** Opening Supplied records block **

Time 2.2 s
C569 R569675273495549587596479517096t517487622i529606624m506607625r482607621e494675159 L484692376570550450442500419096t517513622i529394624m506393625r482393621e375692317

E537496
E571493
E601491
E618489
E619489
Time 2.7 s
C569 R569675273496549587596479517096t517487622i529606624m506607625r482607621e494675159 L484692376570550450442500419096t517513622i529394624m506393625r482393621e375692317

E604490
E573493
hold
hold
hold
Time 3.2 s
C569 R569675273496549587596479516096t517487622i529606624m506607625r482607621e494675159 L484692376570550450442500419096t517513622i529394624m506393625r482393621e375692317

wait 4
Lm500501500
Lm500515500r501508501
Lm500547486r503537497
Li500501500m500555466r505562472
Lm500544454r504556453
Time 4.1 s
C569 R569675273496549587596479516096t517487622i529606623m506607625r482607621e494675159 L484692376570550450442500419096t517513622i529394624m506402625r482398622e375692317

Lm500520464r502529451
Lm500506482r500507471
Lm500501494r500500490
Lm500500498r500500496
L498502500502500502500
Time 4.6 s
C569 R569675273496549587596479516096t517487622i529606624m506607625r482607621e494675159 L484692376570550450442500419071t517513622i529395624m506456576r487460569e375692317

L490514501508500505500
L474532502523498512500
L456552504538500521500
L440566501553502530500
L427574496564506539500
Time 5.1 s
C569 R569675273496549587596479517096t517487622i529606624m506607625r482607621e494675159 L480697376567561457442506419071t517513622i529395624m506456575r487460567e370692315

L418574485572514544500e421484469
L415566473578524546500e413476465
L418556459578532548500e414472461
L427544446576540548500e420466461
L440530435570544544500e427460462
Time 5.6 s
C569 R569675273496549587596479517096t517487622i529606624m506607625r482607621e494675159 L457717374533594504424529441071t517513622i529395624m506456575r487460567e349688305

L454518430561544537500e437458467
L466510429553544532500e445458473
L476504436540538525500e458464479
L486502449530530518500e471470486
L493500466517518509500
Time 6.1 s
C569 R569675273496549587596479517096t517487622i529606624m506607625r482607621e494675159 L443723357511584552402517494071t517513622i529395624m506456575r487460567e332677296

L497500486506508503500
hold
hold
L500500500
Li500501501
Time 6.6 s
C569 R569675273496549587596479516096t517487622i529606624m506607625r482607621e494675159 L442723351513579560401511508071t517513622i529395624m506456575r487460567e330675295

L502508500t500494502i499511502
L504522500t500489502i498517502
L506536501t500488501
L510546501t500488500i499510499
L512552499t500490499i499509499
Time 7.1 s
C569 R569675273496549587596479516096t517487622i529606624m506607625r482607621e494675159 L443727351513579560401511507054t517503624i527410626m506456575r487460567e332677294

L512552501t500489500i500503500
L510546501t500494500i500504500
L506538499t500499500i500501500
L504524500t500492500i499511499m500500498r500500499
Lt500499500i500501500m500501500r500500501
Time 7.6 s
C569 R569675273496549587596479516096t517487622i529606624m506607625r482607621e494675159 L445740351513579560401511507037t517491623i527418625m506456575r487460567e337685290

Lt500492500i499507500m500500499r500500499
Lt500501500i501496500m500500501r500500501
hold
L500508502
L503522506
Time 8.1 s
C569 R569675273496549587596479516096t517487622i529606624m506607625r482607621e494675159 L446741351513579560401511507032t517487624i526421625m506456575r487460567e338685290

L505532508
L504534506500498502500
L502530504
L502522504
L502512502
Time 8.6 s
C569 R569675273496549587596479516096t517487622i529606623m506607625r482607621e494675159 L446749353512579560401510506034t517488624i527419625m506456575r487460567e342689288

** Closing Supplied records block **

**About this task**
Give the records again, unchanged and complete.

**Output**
Time 2.2 s
C569 R569675273495549587596479517096t517487622i529606624m506607625r482607621e494675159 L484692376570550450442500419096t517513622i529394624m506393625r482393621e375692317

E537496
E571493
E601491
E618489
E619489
Time 2.7 s
C569 R569675273496549587596479517096t517487622i529606624m506607625r482607621e494675159 L484692376570550450442500419096t517513622i529394624m506393625r482393621e375692317

E604490
E573493
hold
hold
hold
Time 3.2 s
C569 R569675273496549587596479516096t517487622i529606624m506607625r482607621e494675159 L484692376570550450442500419096t517513622i529394624m506393625r482393621e375692317

wait 4
Lm500501500
Lm500515500r501508501
Lm500547486r503537497
Li500501500m500555466r505562472
Lm500544454r504556453
Time 4.1 s
C569 R569675273496549587596479516096t517487622i529606623m506607625r482607621e494675159 L484692376570550450442500419096t517513622i529394624m506402625r482398622e375692317

Lm500520464r502529451
Lm500506482r500507471
Lm500501494r500500490
Lm500500498r500500496
L498502500502500502500
Time 4.6 s
C569 R569675273496549587596479516096t517487622i529606624m506607625r482607621e494675159 L484692376570550450442500419071t517513622i529395624m506456576r487460569e375692317

L490514501508500505500
L474532502523498512500
L456552504538500521500
L440566501553502530500
L427574496564506539500
Time 5.1 s
C569 R569675273496549587596479517096t517487622i529606624m506607625r482607621e494675159 L480697376567561457442506419071t517513622i529395624m506456575r487460567e370692315

L418574485572514544500e421484469
L415566473578524546500e413476465
L418556459578532548500e414472461
L427544446576540548500e420466461
L440530435570544544500e427460462
Time 5.6 s
C569 R569675273496549587596479517096t517487622i529606624m506607625r482607621e494675159 L457717374533594504424529441071t517513622i529395624m506456575r487460567e349688305

L454518430561544537500e437458467
L466510429553544532500e445458473
L476504436540538525500e458464479
L486502449530530518500e471470486
L493500466517518509500
Time 6.1 s
C569 R569675273496549587596479517096t517487622i529606624m506607625r482607621e494675159 L443723357511584552402517494071t517513622i529395624m506456575r487460567e332677296

L497500486506508503500
hold
hold
L500500500
Li500501501
Time 6.6 s
C569 R569675273496549587596479516096t517487622i529606624m506607625r482607621e494675159 L442723351513579560401511508071t517513622i529395624m506456575r487460567e330675295

L502508500t500494502i499511502
L504522500t500489502i498517502
L506536501t500488501
L510546501t500488500i499510499
L512552499t500490499i499509499
Time 7.1 s
C569 R569675273496549587596479516096t517487622i529606624m506607625r482607621e494675159 L443727351513579560401511507054t517503624i527410626m506456575r487460567e332677294

L512552501t500489500i500503500
L510546501t500494500i500504500
L506538499t500499500i500501500
L504524500t500492500i499511499m500500498r500500499
Lt500499500i500501500m500501500r500500501
Time 7.6 s
C569 R569675273496549587596479516096t517487622i529606624m506607625r482607621e494675159 L445740351513579560401511507037t517491623i527418625m506456575r487460567e337685290

Lt500492500i499507500m500500499r500500499
Lt500501500i501496500m500500501r500500501
hold
L500508502
L503522506
Time 8.1 s
C569 R569675273496549587596479516096t517487622i529606624m506607625r482607621e494675159 L446741351513579560401511507032t517487624i526421625m506456575r487460567e338685290

L505532508
L504534506500498502500
L502530504
L502522504
L502512502
Time 8.6 s
C569 R569675273496549587596479516096t517487622i529606623m506607625r482607621e494675159 L446749353512579560401510506034t517488624i527419625m506456575r487460567e342689288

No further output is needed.